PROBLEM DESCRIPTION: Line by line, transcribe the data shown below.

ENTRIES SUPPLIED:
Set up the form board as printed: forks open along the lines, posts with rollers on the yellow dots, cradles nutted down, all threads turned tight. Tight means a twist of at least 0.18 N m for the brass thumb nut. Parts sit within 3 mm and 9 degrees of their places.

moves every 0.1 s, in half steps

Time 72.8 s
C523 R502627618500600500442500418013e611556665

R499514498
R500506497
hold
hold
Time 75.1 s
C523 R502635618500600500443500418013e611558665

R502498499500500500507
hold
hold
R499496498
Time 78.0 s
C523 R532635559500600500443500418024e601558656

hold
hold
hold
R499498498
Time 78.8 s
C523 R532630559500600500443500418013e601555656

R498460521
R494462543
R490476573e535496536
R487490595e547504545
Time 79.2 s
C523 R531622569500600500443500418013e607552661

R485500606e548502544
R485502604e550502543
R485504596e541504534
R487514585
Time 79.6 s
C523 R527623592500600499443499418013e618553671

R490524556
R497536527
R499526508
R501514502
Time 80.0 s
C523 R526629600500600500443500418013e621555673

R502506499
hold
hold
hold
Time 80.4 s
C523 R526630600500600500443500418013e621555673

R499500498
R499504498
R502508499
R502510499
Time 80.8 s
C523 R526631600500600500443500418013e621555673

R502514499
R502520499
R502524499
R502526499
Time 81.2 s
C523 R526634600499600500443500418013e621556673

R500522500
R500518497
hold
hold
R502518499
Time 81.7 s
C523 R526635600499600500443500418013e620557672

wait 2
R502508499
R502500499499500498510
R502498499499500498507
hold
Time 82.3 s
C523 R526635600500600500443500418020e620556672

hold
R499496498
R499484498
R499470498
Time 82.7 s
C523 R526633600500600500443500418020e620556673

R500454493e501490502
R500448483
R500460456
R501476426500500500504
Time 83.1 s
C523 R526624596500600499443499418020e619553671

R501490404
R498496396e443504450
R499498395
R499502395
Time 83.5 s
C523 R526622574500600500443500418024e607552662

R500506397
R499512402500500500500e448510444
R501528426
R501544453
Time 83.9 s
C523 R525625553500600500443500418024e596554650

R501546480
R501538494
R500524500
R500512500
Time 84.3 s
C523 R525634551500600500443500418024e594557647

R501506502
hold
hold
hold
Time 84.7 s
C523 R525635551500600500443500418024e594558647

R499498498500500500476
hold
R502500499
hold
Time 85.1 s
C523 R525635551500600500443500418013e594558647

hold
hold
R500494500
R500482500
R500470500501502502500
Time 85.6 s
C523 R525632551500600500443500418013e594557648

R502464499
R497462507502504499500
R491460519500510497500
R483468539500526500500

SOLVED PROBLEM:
Set up the form board as printed: forks open along the lines, posts with rollers on the yellow dots, cradles nutted down, all threads turned tight. Tight means a twist of at least 0.18 N m for the brass thumb nut. Parts sit within 3 mm and 9 degrees of their places.

moves every 0.1 s, in half steps

Time 72.8 s
C523 R502627618500600500442500418013e611556665

R499514498
R500506497
hold
hold
Time 75.1 s
C523 R502635618500600500443500418013e611558665

R502498499500500500507
hold
hold
R499496498
Time 78.0 s
C523 R532635559500600500443500418024e601558656

hold
hold
hold
R499498498
Time 78.8 s
C523 R532630559500600500443500418013e601555656

R498460521
R494462543
R490476573e535496536
R487490595e547504545
Time 79.2 s
C523 R531622569500600500443500418013e607552661

R485500606e548502544
R485502604e550502543
R485504596e541504534
R487514585
Time 79.6 s
C523 R527623592500600499443499418013e618553671

R490524556
R497536527
R499526508
R501514502
Time 80.0 s
C523 R526629600500600500443500418013e621555673

R502506499
hold
hold
hold
Time 80.4 s
C523 R526630600500600500443500418013e621555673

R499500498
R499504498
R502508499
R502510499
Time 80.8 s
C523 R526631600500600500443500418013e621555673

R502514499
R502520499
R502524499
R502526499
Time 81.2 s
C523 R526634600499600500443500418013e621556673

R500522500
R500518497
hold
hold
R502518499
Time 81.7 s
C523 R526635600499600500443500418013e620557672

wait 2
R502508499
R502500499499500498510
R502498499499500498507
hold
Time 82.3 s
C523 R526635600500600500443500418020e620556672

hold
R499496498
R499484498
R499470498
Time 82.7 s
C523 R526633600500600500443500418020e620556673

R500454493e501490502
R500448483
R500460456
R501476426500500500504
Time 83.1 s
C523 R526624596500600499443499418020e619553671

R501490404
R498496396e443504450
R499498395
R499502395
Time 83.5 s
C523 R526622574500600500443500418024e607552662

R500506397
R499512402500500500500e448510444
R501528426
R501544453
Time 83.9 s
C523 R525625553500600500443500418024e596554650

R501546480
R501538494
R500524500
R500512500
Time 84.3 s
C523 R525634551500600500443500418024e594557647

R501506502
hold
hold
hold
Time 84.7 s
C523 R525635551500600500443500418024e594558647

R499498498500500500476
hold
R502500499
hold
Time 85.1 s
C523 R525635551500600500443500418013e594558647

hold
hold
R500494500
R500482500
R500470500501502502500
Time 85.6 s
C523 R525632551500600500443500418013e594557648

R502464499
R497462507502504499500
R491460519500510497500
R483468539500526500500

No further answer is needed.